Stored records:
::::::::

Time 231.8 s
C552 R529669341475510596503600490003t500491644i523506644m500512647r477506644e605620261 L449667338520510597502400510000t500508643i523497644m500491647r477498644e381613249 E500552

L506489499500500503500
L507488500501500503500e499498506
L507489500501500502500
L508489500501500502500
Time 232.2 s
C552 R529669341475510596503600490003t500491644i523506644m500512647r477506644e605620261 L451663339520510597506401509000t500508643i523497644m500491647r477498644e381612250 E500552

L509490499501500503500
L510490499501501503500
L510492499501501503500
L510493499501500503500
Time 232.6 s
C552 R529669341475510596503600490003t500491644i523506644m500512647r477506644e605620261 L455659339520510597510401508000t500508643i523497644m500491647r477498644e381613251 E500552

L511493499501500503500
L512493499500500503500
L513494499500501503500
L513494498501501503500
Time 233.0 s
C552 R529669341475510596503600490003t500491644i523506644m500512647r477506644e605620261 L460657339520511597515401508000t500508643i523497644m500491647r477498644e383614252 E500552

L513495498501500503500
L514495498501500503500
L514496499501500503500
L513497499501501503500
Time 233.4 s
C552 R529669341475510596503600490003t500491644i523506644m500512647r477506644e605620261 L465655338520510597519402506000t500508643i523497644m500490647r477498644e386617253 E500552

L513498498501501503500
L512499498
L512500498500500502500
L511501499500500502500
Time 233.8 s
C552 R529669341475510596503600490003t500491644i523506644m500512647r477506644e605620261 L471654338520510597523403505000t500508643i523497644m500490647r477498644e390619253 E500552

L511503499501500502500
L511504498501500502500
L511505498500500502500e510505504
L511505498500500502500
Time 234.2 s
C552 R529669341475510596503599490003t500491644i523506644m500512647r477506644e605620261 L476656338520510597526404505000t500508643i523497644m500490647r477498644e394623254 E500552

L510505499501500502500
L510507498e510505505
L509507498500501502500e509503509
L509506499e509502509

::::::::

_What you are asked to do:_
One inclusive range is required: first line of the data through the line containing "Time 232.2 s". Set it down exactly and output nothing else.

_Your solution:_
Time 231.8 s
C552 R529669341475510596503600490003t500491644i523506644m500512647r477506644e605620261 L449667338520510597502400510000t500508643i523497644m500491647r477498644e381613249 E500552

L506489499500500503500
L507488500501500503500e499498506
L507489500501500502500
L508489500501500502500
Time 232.2 s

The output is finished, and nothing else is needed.